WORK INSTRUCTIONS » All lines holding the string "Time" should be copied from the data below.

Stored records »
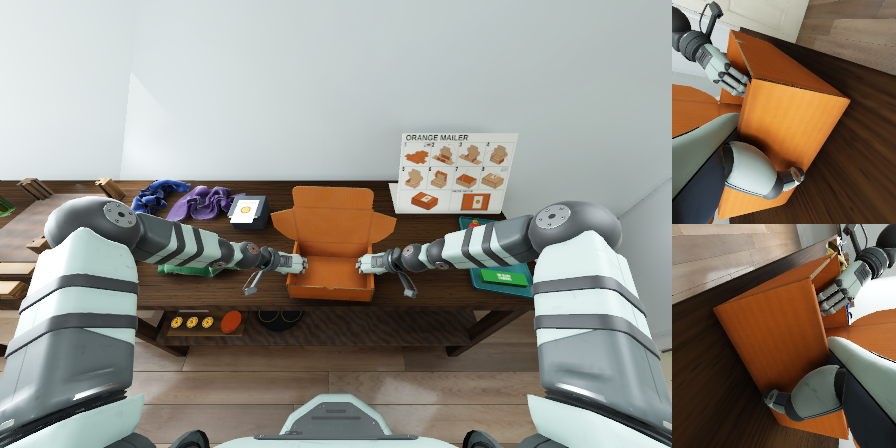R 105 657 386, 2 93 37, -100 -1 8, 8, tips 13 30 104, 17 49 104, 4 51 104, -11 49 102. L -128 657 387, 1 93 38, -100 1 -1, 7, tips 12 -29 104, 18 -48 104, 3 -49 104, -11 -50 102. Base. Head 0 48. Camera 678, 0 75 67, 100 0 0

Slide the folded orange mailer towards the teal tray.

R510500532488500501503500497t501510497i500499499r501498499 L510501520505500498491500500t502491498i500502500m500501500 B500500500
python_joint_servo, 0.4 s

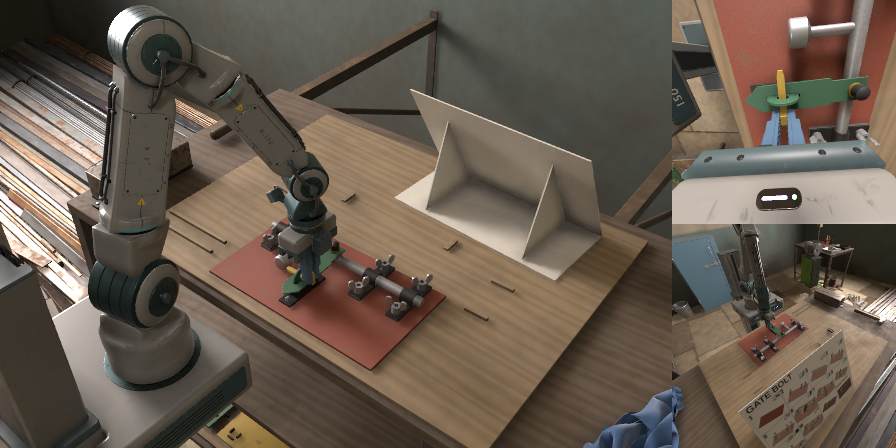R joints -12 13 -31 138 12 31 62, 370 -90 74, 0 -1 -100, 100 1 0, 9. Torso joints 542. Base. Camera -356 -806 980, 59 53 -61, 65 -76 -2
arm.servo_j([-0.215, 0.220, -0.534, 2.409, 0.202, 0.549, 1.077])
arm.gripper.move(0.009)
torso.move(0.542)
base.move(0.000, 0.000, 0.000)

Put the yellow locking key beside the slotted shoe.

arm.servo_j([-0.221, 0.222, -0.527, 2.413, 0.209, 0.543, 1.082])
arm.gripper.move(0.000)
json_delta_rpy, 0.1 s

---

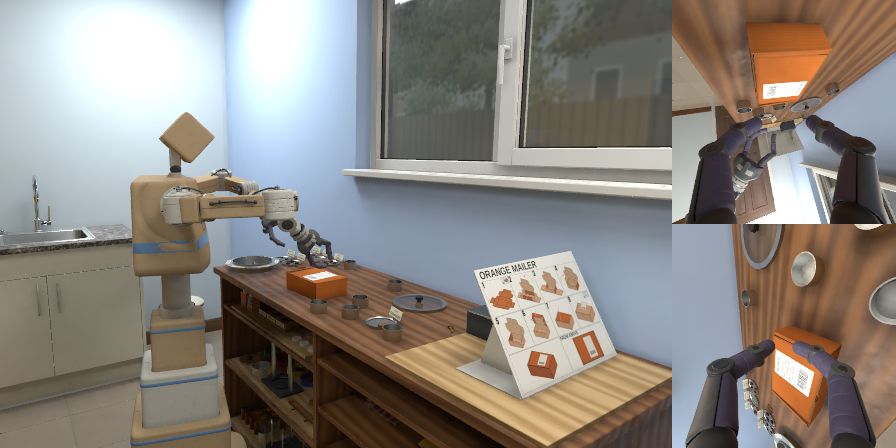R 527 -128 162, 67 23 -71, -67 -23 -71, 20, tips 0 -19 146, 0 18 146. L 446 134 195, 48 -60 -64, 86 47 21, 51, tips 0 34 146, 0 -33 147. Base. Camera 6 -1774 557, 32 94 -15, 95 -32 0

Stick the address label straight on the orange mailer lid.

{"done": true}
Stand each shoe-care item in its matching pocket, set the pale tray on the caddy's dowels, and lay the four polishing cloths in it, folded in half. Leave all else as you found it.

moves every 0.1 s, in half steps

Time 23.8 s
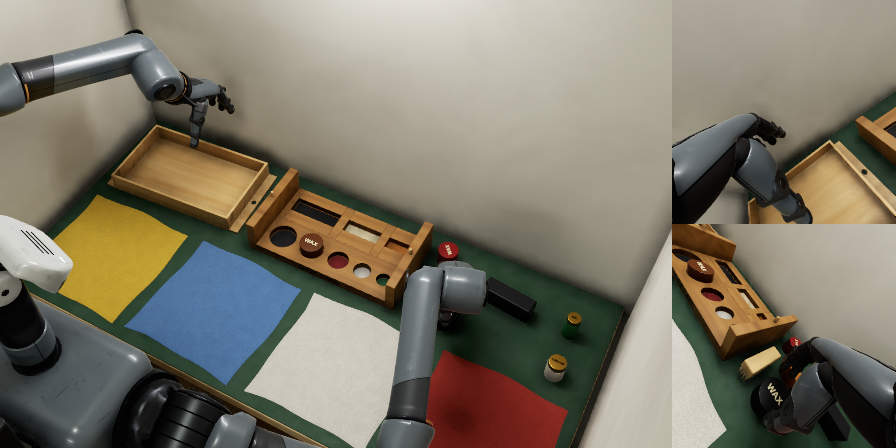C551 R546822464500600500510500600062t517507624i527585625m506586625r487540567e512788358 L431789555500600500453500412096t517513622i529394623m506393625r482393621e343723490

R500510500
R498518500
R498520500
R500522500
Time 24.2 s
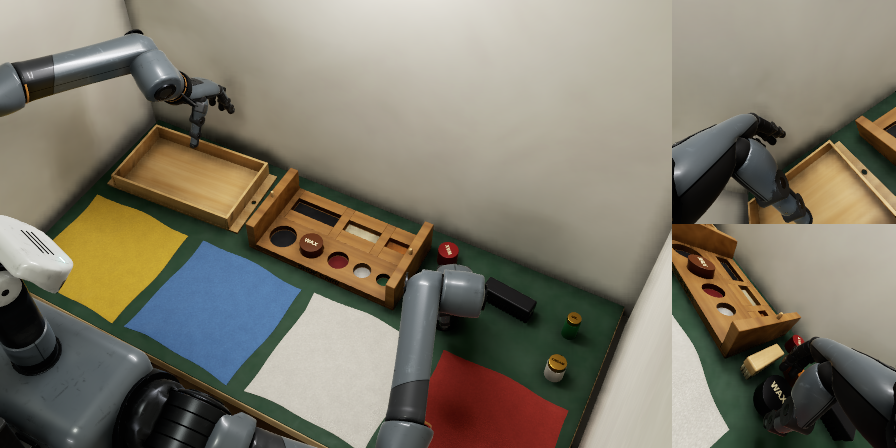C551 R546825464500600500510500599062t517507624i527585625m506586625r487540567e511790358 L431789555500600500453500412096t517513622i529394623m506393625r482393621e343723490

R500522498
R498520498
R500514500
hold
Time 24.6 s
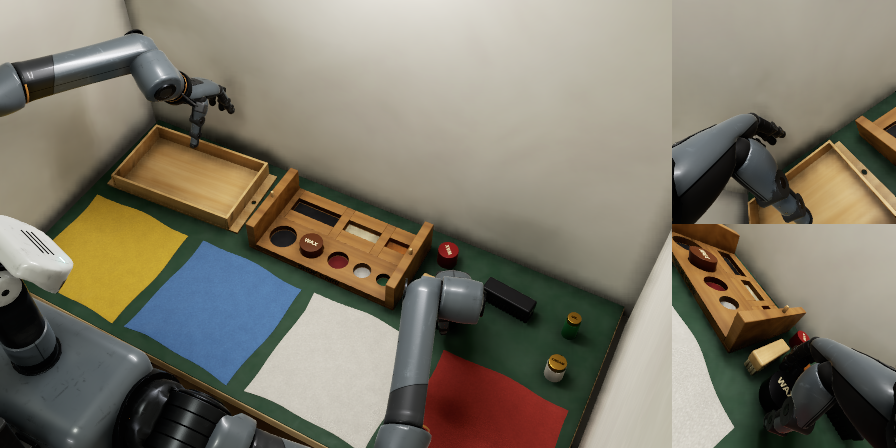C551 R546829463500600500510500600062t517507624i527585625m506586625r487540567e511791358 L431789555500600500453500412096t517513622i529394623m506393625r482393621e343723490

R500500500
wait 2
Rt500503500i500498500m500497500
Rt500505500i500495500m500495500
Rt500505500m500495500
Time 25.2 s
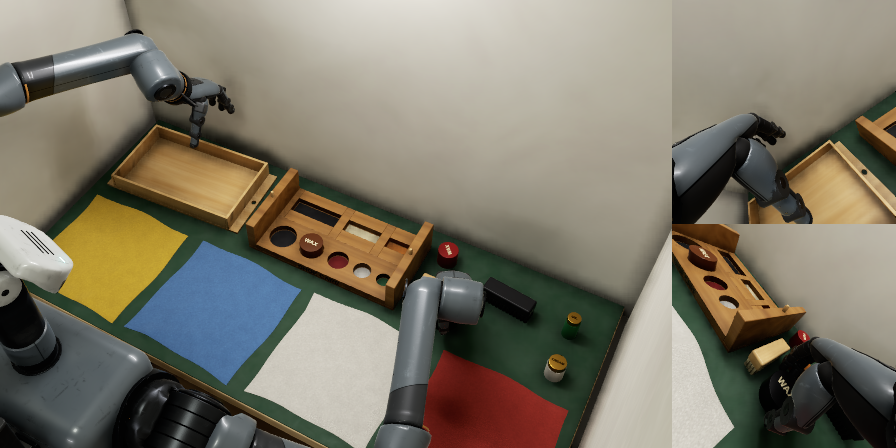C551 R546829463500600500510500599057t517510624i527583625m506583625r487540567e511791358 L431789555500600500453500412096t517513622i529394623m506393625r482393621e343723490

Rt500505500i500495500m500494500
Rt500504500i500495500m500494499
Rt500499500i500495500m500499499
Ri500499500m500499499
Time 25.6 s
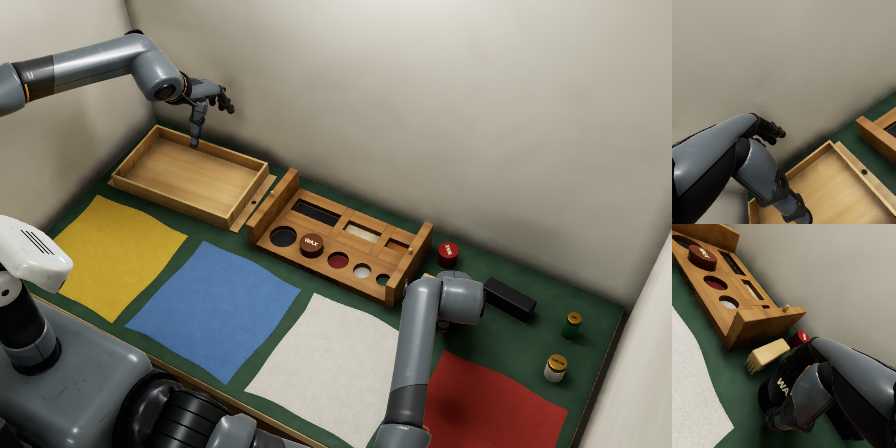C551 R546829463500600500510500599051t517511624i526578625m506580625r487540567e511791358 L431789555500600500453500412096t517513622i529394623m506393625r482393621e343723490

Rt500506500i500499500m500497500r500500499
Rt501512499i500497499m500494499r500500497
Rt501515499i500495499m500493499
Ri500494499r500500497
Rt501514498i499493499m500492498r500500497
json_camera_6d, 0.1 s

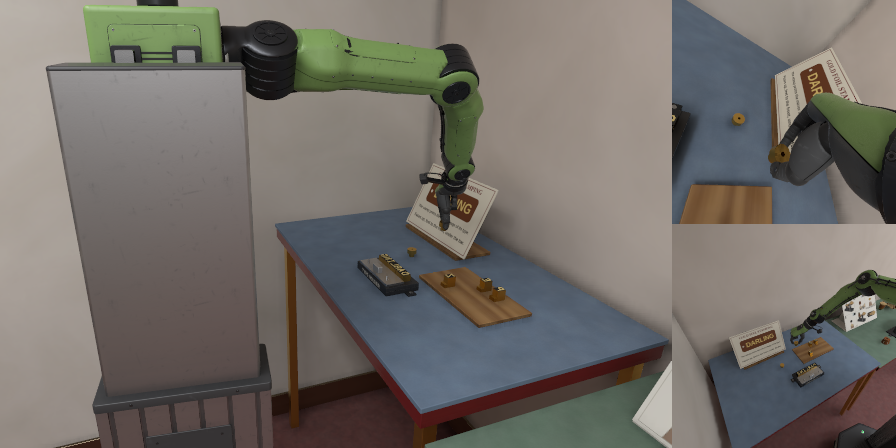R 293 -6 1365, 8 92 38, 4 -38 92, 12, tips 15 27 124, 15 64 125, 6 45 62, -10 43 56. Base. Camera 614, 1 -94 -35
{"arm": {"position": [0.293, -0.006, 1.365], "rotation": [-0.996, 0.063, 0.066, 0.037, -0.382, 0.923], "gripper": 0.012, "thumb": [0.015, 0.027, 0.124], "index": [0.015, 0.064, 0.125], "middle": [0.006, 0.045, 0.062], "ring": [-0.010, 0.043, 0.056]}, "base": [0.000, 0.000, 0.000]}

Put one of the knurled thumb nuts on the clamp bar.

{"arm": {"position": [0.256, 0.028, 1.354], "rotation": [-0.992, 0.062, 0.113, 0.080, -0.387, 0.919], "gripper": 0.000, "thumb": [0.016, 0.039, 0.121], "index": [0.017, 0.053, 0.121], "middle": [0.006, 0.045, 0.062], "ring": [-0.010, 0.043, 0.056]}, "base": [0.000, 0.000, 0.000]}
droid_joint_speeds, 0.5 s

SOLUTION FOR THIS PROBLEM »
Time 23.8 s
Time 24.2 s
Time 24.6 s
Time 25.2 s
Time 25.6 s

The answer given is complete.